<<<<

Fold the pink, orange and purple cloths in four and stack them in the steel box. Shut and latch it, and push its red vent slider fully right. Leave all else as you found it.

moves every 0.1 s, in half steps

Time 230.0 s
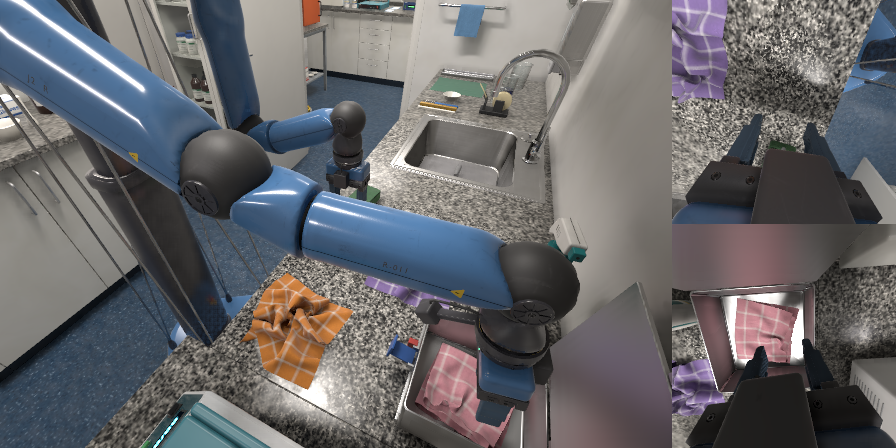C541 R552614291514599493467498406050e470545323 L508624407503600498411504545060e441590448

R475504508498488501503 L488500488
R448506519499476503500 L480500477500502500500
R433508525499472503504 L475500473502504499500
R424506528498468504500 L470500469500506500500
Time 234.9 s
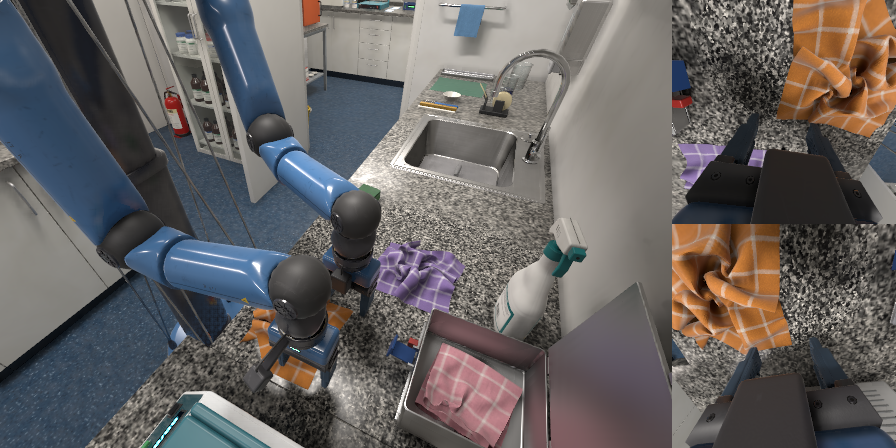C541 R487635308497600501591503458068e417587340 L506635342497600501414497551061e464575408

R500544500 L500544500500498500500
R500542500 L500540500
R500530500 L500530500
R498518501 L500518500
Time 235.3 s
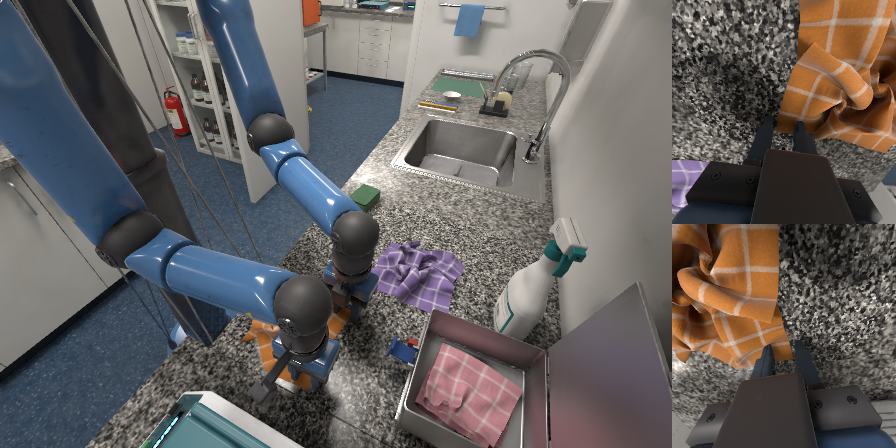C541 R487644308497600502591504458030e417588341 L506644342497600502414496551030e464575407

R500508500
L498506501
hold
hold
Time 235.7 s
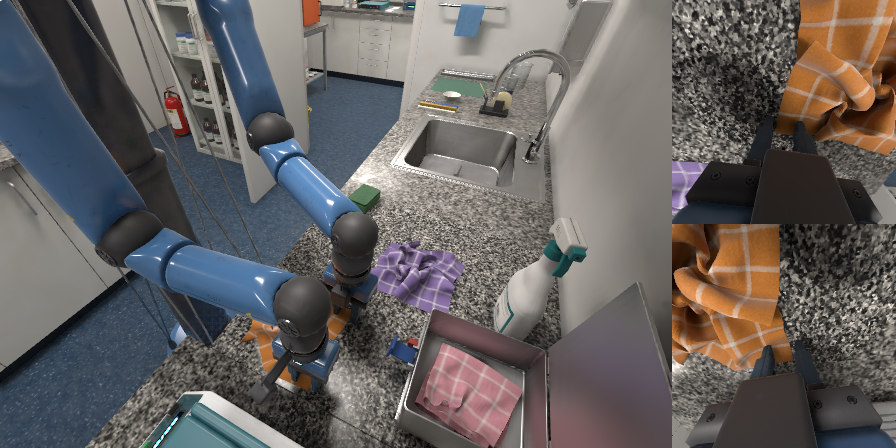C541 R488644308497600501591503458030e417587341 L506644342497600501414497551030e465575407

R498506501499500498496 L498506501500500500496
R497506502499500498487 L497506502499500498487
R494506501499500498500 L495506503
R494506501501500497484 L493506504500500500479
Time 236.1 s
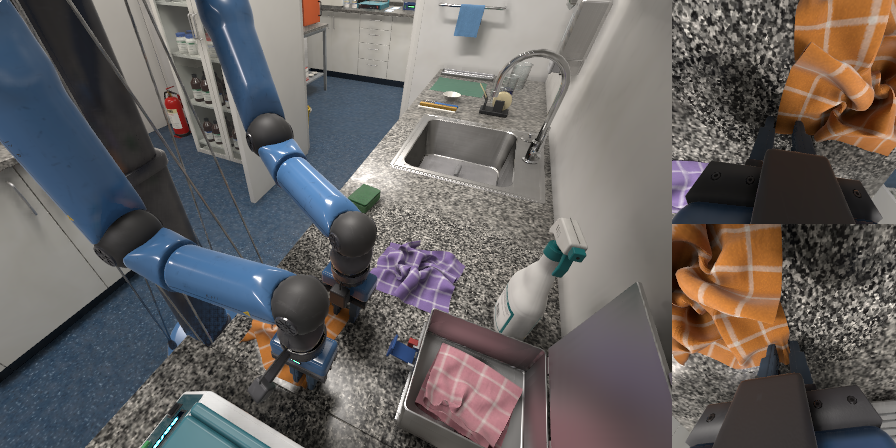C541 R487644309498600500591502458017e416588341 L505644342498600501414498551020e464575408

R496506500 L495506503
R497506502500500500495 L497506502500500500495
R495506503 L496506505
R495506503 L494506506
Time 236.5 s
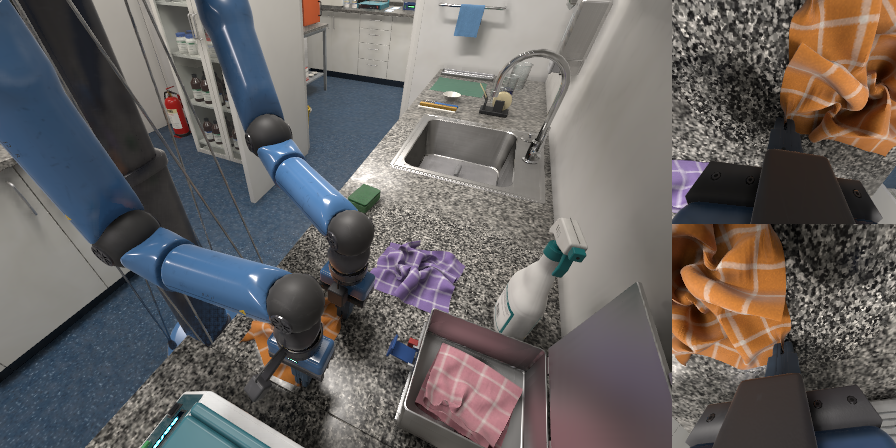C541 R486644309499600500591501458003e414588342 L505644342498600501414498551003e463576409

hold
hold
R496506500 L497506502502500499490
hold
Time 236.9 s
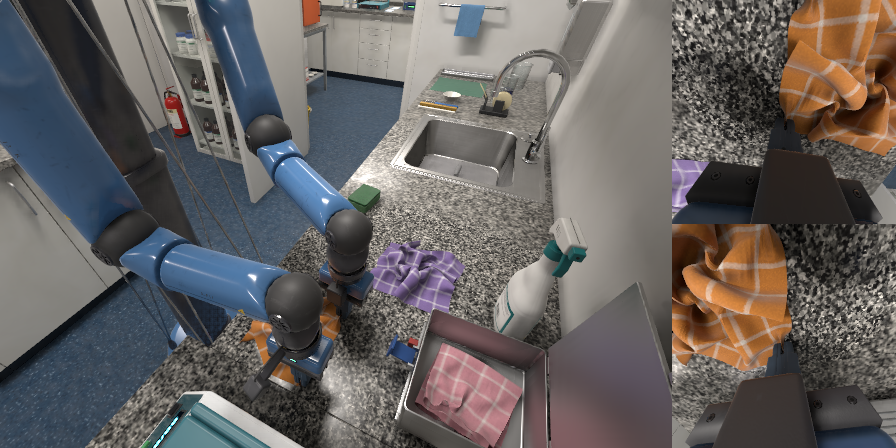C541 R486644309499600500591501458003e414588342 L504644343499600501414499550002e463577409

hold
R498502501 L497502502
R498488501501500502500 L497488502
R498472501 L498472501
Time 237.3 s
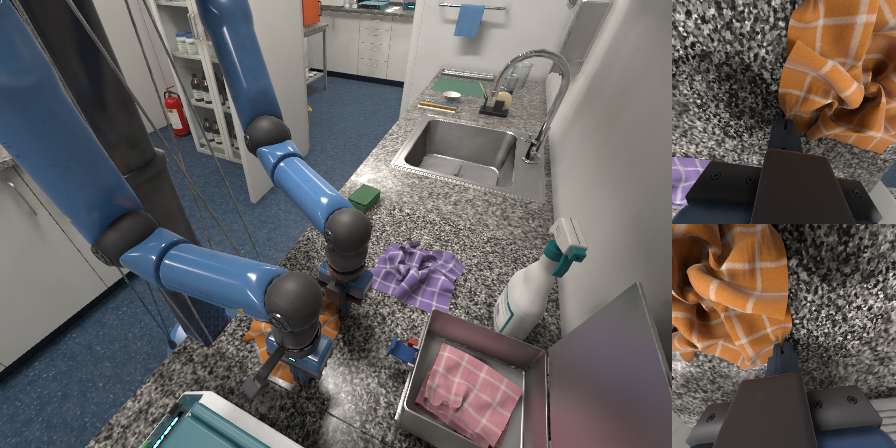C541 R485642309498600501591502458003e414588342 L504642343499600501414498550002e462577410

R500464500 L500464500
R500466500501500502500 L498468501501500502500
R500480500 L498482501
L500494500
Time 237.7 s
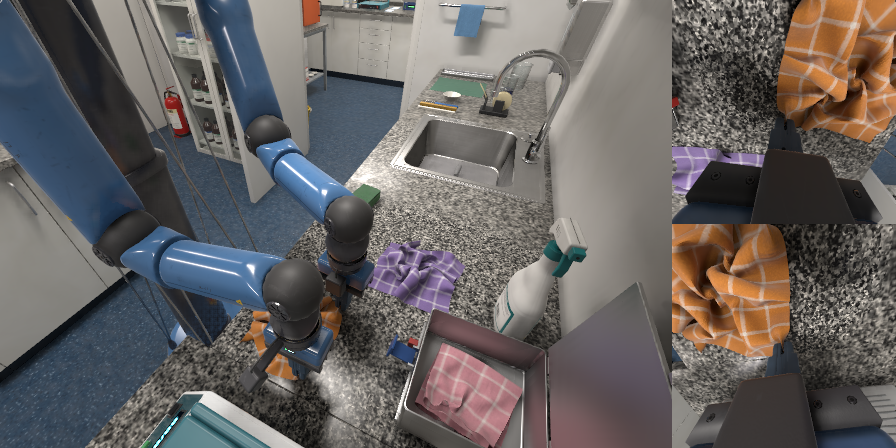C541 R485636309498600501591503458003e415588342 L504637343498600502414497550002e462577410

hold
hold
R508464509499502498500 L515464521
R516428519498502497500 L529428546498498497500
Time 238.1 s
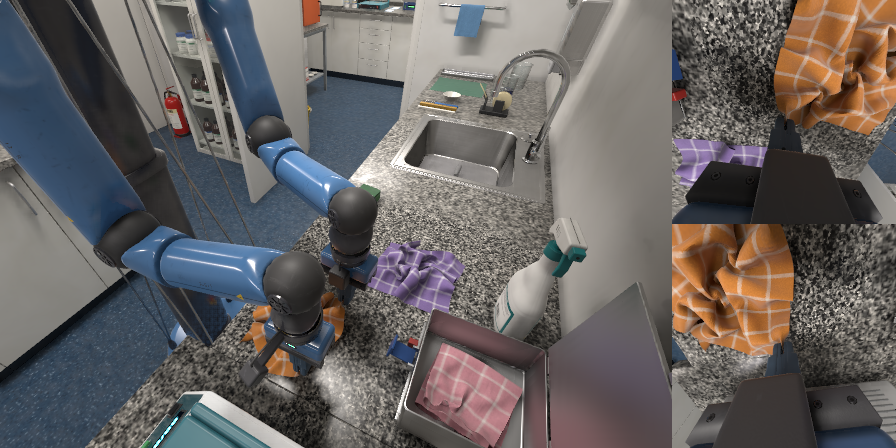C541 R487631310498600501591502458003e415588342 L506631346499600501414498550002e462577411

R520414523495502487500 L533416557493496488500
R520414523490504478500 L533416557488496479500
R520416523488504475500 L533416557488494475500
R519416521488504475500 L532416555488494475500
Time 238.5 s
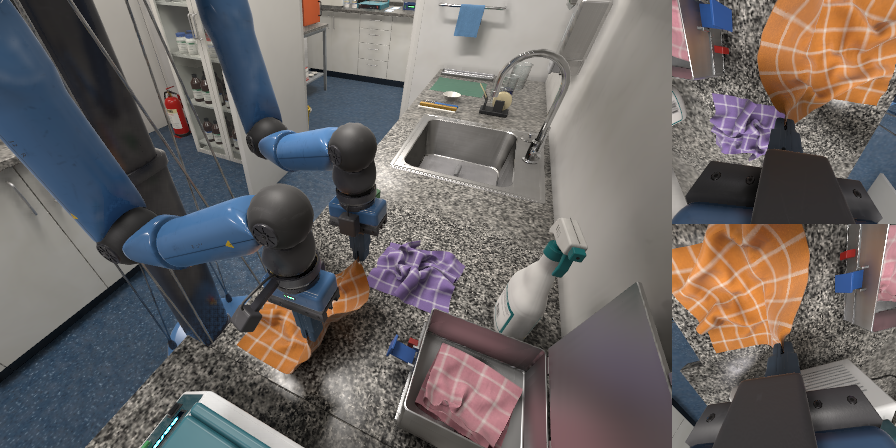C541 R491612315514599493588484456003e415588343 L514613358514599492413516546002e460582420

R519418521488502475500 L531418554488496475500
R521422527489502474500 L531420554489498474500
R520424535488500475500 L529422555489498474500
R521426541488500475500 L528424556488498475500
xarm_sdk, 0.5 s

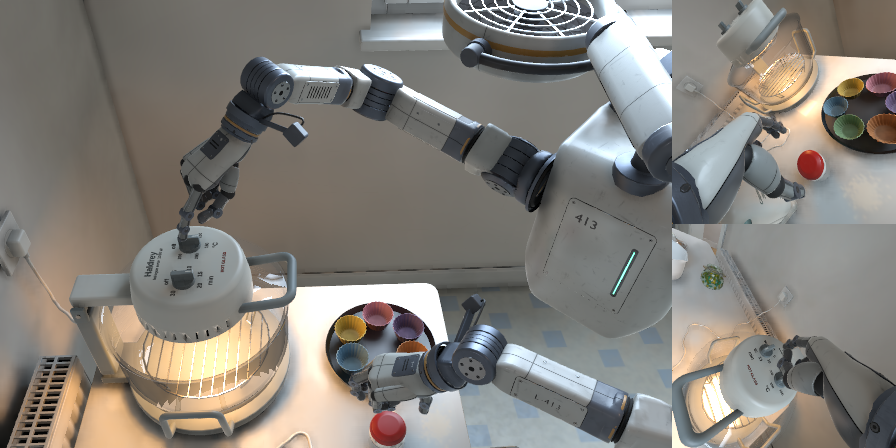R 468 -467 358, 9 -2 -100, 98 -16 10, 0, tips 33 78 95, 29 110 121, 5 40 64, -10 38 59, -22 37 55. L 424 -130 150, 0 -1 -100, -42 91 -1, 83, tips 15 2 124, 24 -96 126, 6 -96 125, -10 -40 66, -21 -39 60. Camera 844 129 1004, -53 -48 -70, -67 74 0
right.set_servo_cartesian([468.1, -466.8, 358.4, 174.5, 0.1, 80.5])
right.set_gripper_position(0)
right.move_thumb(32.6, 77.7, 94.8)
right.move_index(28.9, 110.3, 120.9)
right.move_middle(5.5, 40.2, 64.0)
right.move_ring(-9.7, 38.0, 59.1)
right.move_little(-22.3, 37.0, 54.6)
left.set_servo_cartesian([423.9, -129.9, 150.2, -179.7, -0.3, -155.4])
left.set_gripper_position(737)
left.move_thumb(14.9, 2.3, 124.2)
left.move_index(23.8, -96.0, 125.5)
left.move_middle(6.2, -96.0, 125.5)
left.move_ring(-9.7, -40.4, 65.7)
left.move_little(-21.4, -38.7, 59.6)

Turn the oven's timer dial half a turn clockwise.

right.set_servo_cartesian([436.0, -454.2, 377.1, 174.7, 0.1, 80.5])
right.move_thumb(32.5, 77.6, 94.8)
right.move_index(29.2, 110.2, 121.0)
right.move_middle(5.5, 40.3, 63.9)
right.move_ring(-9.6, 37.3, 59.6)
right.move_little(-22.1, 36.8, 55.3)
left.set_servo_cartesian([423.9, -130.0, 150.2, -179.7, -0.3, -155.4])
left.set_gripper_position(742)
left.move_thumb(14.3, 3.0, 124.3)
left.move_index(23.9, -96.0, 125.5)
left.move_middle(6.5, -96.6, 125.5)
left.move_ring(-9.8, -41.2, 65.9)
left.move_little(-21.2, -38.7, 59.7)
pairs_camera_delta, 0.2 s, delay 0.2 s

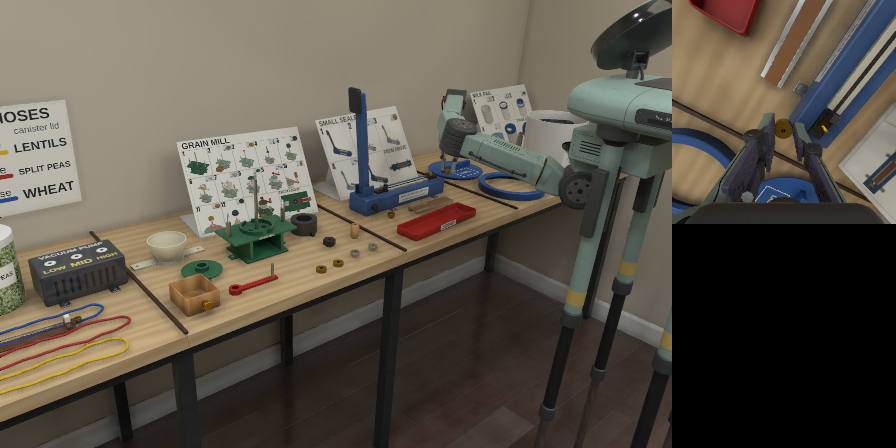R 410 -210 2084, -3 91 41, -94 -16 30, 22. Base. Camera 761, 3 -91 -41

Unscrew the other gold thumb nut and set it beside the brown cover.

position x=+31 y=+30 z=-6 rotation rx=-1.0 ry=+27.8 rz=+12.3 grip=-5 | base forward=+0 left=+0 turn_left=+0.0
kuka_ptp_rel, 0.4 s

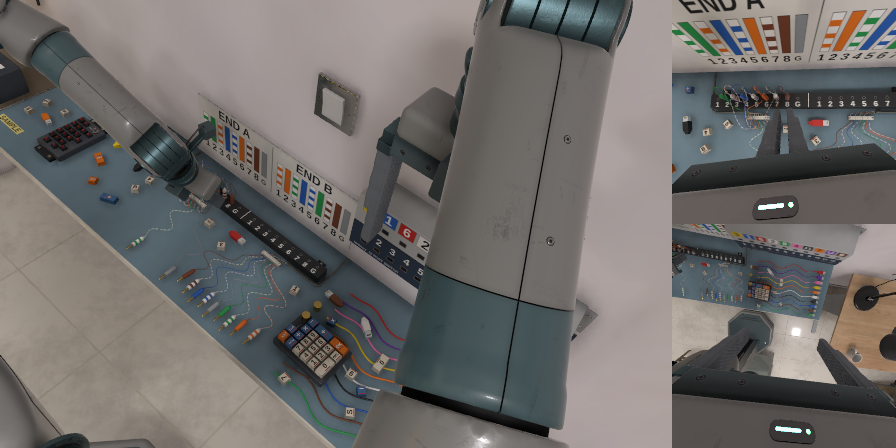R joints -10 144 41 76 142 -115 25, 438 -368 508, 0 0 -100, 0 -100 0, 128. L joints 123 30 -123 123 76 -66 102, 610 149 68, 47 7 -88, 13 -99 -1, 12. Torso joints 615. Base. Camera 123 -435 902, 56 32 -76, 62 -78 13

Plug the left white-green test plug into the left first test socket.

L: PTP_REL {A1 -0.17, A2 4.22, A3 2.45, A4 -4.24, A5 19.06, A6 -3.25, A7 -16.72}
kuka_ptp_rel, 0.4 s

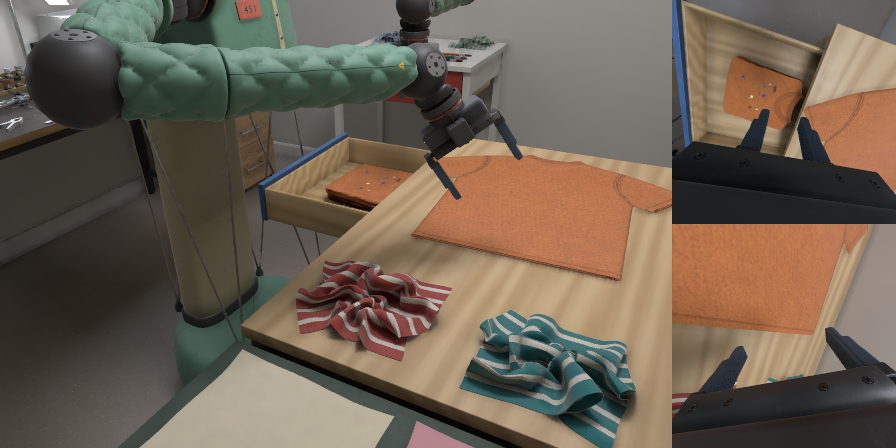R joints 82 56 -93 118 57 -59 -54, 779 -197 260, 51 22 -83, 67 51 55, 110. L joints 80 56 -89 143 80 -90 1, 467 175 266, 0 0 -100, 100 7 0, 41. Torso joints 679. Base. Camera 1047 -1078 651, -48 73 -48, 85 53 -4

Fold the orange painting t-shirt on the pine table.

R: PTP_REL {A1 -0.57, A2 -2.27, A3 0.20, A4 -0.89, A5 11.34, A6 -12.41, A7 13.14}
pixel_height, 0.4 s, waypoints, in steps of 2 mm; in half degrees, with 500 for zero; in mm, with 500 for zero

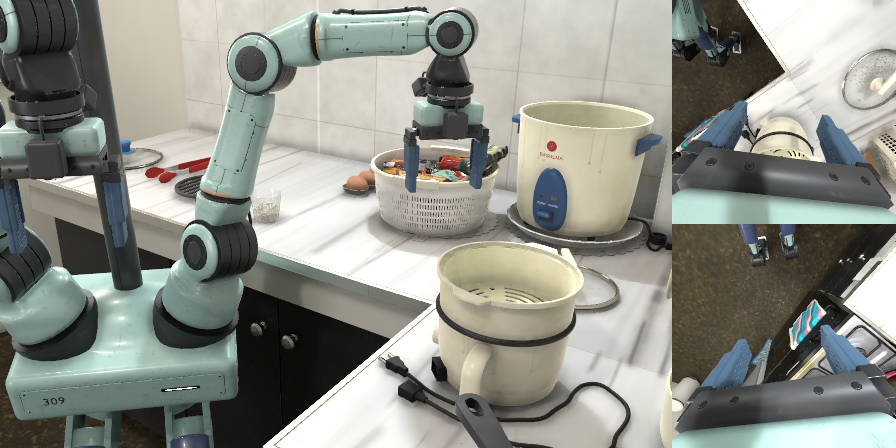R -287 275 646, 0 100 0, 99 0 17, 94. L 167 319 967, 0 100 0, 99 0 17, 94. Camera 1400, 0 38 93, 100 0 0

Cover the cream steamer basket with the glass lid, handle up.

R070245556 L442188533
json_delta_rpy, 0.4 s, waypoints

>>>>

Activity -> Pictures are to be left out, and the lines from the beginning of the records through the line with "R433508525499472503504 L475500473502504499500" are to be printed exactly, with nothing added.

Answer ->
Fold the pink, orange and purple cloths in four and stack them in the steel box. Shut and latch it, and push its red vent slider fully right. Leave all else as you found it.

moves every 0.1 s, in half steps

Time 230.0 s
C541 R552614291514599493467498406050e470545323 L508624407503600498411504545060e441590448

R475504508498488501503 L488500488
R448506519499476503500 L480500477500502500500
R433508525499472503504 L475500473502504499500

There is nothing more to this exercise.